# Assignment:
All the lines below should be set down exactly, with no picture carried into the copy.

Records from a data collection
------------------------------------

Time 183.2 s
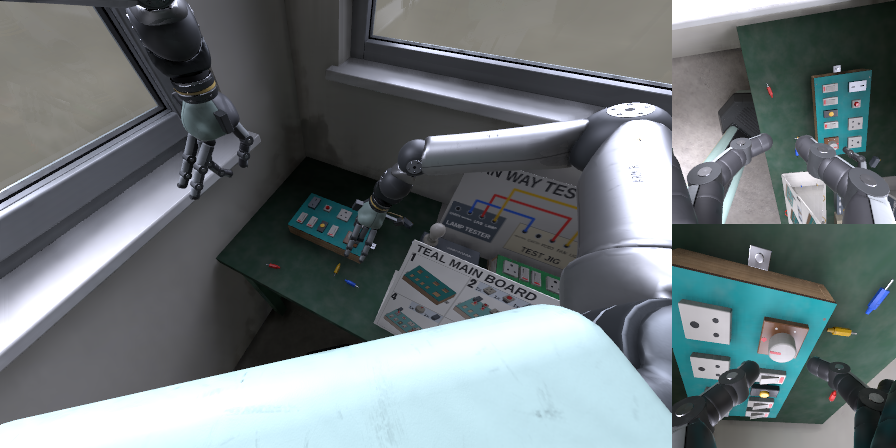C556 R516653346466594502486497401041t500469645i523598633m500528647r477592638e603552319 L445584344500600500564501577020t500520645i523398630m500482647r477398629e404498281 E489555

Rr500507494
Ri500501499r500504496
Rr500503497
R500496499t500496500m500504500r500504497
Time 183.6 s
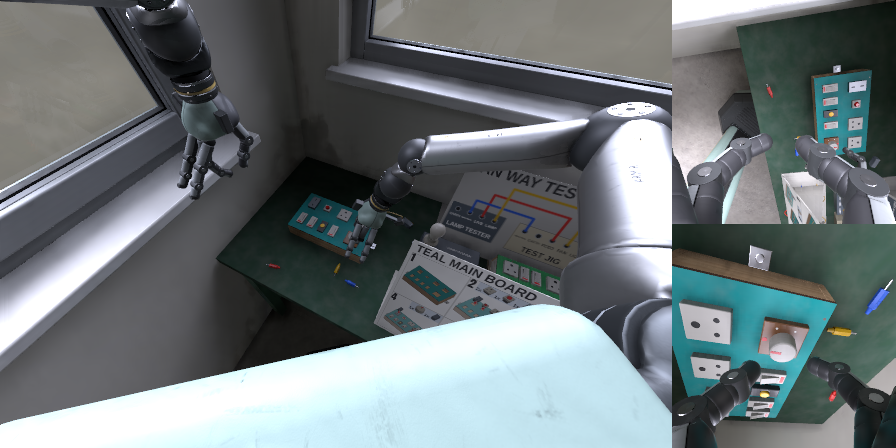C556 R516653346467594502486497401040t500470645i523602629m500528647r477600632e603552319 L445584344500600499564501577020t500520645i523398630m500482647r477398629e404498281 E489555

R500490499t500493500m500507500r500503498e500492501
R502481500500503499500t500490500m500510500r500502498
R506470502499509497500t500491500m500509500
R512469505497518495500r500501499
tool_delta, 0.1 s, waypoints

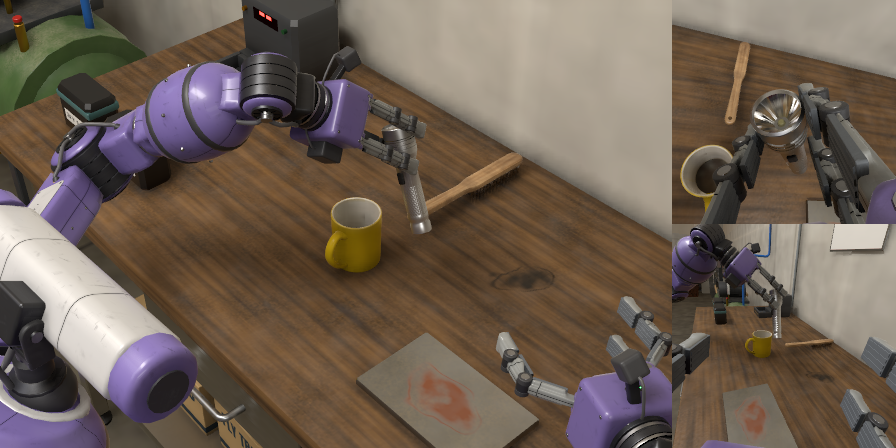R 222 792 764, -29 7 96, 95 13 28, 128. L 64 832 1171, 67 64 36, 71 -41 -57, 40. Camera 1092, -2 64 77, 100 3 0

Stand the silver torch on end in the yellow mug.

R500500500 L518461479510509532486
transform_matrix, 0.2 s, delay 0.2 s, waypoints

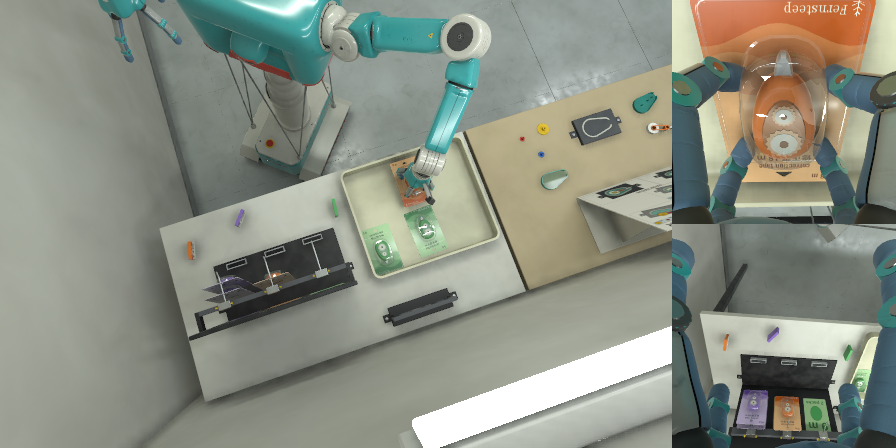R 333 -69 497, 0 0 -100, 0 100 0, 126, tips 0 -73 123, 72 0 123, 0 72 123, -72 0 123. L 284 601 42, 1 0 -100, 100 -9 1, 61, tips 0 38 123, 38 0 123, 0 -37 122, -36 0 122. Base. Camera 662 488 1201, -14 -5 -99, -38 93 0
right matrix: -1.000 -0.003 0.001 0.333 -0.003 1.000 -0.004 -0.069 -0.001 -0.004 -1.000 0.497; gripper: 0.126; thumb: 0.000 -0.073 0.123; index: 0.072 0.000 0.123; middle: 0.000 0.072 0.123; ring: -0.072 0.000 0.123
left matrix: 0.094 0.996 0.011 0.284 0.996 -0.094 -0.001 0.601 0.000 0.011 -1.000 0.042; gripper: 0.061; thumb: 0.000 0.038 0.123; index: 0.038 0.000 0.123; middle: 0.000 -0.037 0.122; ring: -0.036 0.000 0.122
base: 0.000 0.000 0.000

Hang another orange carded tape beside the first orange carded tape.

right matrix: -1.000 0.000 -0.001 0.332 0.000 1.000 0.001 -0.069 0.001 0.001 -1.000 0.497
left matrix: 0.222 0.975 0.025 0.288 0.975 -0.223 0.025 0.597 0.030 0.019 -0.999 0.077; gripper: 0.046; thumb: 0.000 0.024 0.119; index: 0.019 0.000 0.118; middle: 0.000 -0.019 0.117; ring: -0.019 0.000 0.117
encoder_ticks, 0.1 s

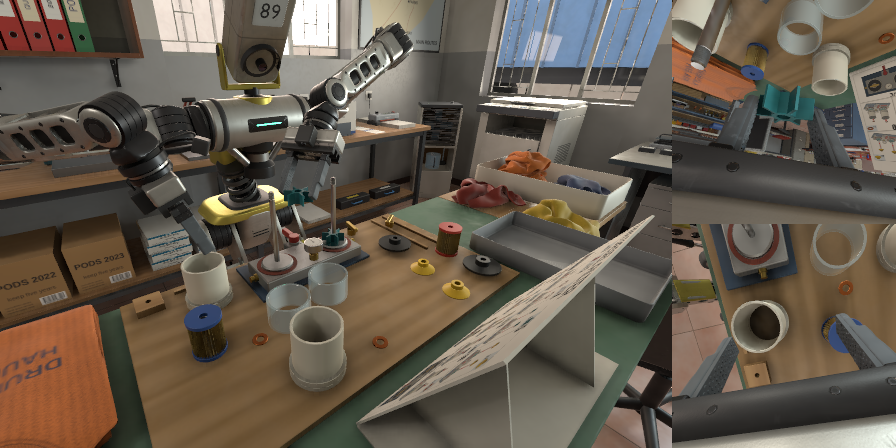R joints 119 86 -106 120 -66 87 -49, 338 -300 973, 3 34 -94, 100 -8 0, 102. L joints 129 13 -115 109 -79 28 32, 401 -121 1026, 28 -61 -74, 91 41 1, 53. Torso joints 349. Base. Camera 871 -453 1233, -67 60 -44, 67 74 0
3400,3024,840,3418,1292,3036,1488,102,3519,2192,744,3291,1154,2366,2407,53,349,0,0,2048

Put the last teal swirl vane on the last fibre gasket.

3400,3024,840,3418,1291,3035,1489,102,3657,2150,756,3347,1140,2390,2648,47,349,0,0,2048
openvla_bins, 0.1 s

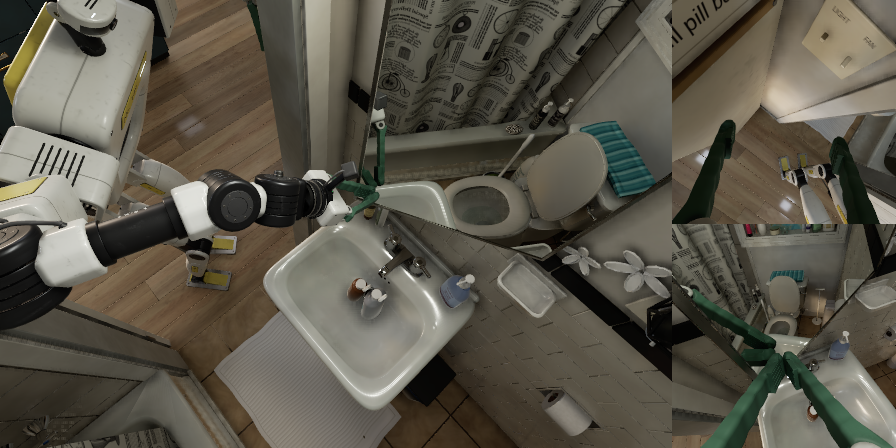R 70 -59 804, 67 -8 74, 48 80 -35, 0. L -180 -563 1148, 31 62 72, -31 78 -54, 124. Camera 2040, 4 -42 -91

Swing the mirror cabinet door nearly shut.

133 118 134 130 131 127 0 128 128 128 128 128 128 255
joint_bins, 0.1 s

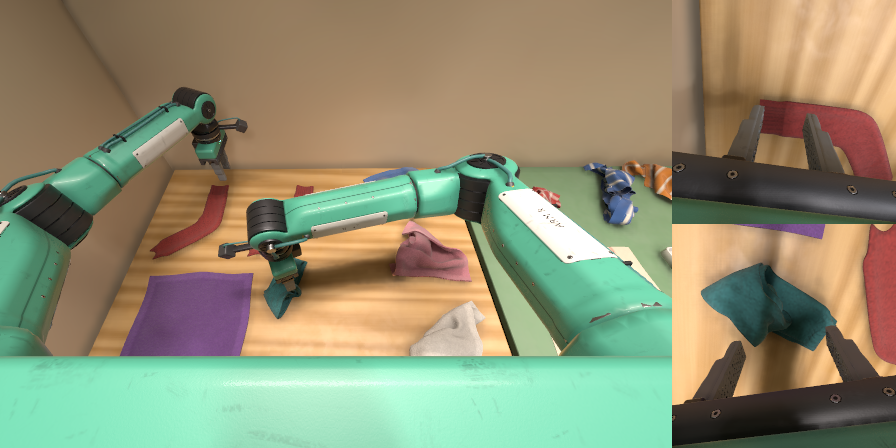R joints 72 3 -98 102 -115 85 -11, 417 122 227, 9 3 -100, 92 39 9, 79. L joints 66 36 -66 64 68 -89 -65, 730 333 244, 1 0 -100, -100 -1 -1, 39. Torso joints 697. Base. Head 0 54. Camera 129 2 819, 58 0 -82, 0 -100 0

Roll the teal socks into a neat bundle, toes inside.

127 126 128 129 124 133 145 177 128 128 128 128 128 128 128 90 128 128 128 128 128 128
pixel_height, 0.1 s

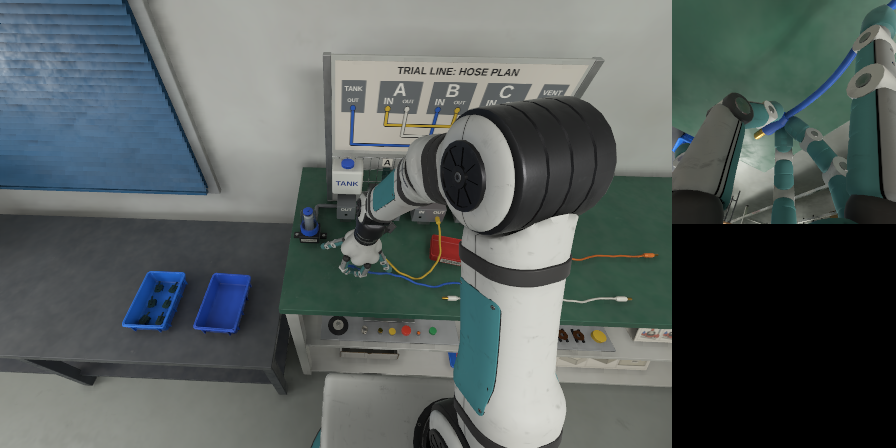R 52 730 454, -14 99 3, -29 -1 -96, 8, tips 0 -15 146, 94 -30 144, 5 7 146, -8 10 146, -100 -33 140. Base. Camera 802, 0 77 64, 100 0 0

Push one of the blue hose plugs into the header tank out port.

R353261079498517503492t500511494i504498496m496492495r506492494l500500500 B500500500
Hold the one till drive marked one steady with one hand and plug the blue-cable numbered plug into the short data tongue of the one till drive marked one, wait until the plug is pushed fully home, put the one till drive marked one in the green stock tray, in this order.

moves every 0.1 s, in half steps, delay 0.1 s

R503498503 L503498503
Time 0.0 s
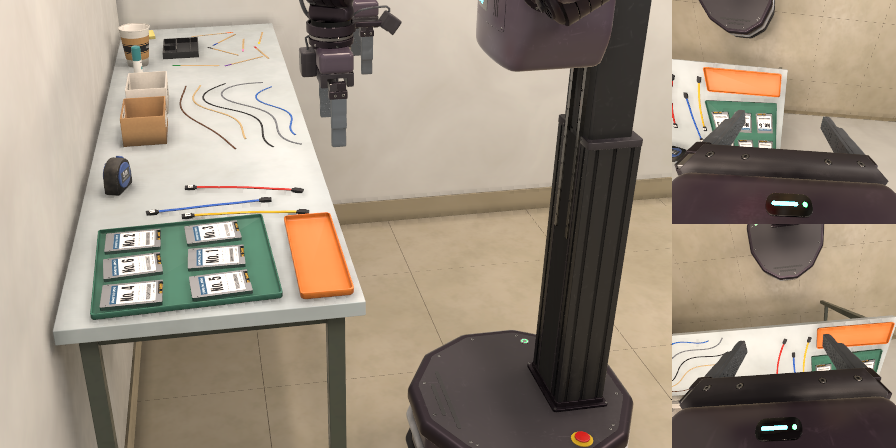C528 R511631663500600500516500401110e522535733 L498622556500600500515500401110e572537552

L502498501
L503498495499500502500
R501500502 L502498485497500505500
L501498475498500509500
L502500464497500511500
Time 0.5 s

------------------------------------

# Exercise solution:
Time 183.2 s
C556 R516653346466594502486497401041t500469645i523598633m500528647r477592638e603552319 L445584344500600500564501577020t500520645i523398630m500482647r477398629e404498281 E489555

Rr500507494
Ri500501499r500504496
Rr500503497
R500496499t500496500m500504500r500504497
Time 183.6 s
C556 R516653346467594502486497401040t500470645i523602629m500528647r477600632e603552319 L445584344500600499564501577020t500520645i523398630m500482647r477398629e404498281 E489555

R500490499t500493500m500507500r500503498e500492501
R502481500500503499500t500490500m500510500r500502498
R506470502499509497500t500491500m500509500
R512469505497518495500r500501499
tool_delta, 0.1 s, waypoints

R 222 792 764, -29 7 96, 95 13 28, 128. L 64 832 1171, 67 64 36, 71 -41 -57, 40. Camera 1092, -2 64 77, 100 3 0

Stand the silver torch on end in the yellow mug.

R500500500 L518461479510509532486
transform_matrix, 0.2 s, delay 0.2 s, waypoints

R 333 -69 497, 0 0 -100, 0 100 0, 126, tips 0 -73 123, 72 0 123, 0 72 123, -72 0 123. L 284 601 42, 1 0 -100, 100 -9 1, 61, tips 0 38 123, 38 0 123, 0 -37 122, -36 0 122. Base. Camera 662 488 1201, -14 -5 -99, -38 93 0
right matrix: -1.000 -0.003 0.001 0.333 -0.003 1.000 -0.004 -0.069 -0.001 -0.004 -1.000 0.497; gripper: 0.126; thumb: 0.000 -0.073 0.123; index: 0.072 0.000 0.123; middle: 0.000 0.072 0.123; ring: -0.072 0.000 0.123
left matrix: 0.094 0.996 0.011 0.284 0.996 -0.094 -0.001 0.601 0.000 0.011 -1.000 0.042; gripper: 0.061; thumb: 0.000 0.038 0.123; index: 0.038 0.000 0.123; middle: 0.000 -0.037 0.122; ring: -0.036 0.000 0.122
base: 0.000 0.000 0.000

Hang another orange carded tape beside the first orange carded tape.

right matrix: -1.000 0.000 -0.001 0.332 0.000 1.000 0.001 -0.069 0.001 0.001 -1.000 0.497
left matrix: 0.222 0.975 0.025 0.288 0.975 -0.223 0.025 0.597 0.030 0.019 -0.999 0.077; gripper: 0.046; thumb: 0.000 0.024 0.119; index: 0.019 0.000 0.118; middle: 0.000 -0.019 0.117; ring: -0.019 0.000 0.117
encoder_ticks, 0.1 s

R joints 119 86 -106 120 -66 87 -49, 338 -300 973, 3 34 -94, 100 -8 0, 102. L joints 129 13 -115 109 -79 28 32, 401 -121 1026, 28 -61 -74, 91 41 1, 53. Torso joints 349. Base. Camera 871 -453 1233, -67 60 -44, 67 74 0
3400,3024,840,3418,1292,3036,1488,102,3519,2192,744,3291,1154,2366,2407,53,349,0,0,2048

Put the last teal swirl vane on the last fibre gasket.

3400,3024,840,3418,1291,3035,1489,102,3657,2150,756,3347,1140,2390,2648,47,349,0,0,2048
openvla_bins, 0.1 s

R 70 -59 804, 67 -8 74, 48 80 -35, 0. L -180 -563 1148, 31 62 72, -31 78 -54, 124. Camera 2040, 4 -42 -91

Swing the mirror cabinet door nearly shut.

133 118 134 130 131 127 0 128 128 128 128 128 128 255
joint_bins, 0.1 s

R joints 72 3 -98 102 -115 85 -11, 417 122 227, 9 3 -100, 92 39 9, 79. L joints 66 36 -66 64 68 -89 -65, 730 333 244, 1 0 -100, -100 -1 -1, 39. Torso joints 697. Base. Head 0 54. Camera 129 2 819, 58 0 -82, 0 -100 0

Roll the teal socks into a neat bundle, toes inside.

127 126 128 129 124 133 145 177 128 128 128 128 128 128 128 90 128 128 128 128 128 128
pixel_height, 0.1 s

R 52 730 454, -14 99 3, -29 -1 -96, 8, tips 0 -15 146, 94 -30 144, 5 7 146, -8 10 146, -100 -33 140. Base. Camera 802, 0 77 64, 100 0 0

Push one of the blue hose plugs into the header tank out port.

R353261079498517503492t500511494i504498496m496492495r506492494l500500500 B500500500
Hold the one till drive marked one steady with one hand and plug the blue-cable numbered plug into the short data tongue of the one till drive marked one, wait until the plug is pushed fully home, put the one till drive marked one in the green stock tray, in this order.

moves every 0.1 s, in half steps, delay 0.1 s

R503498503 L503498503
Time 0.0 s
C528 R511631663500600500516500401110e522535733 L498622556500600500515500401110e572537552

L502498501
L503498495499500502500
R501500502 L502498485497500505500
L501498475498500509500
L502500464497500511500
Time 0.5 s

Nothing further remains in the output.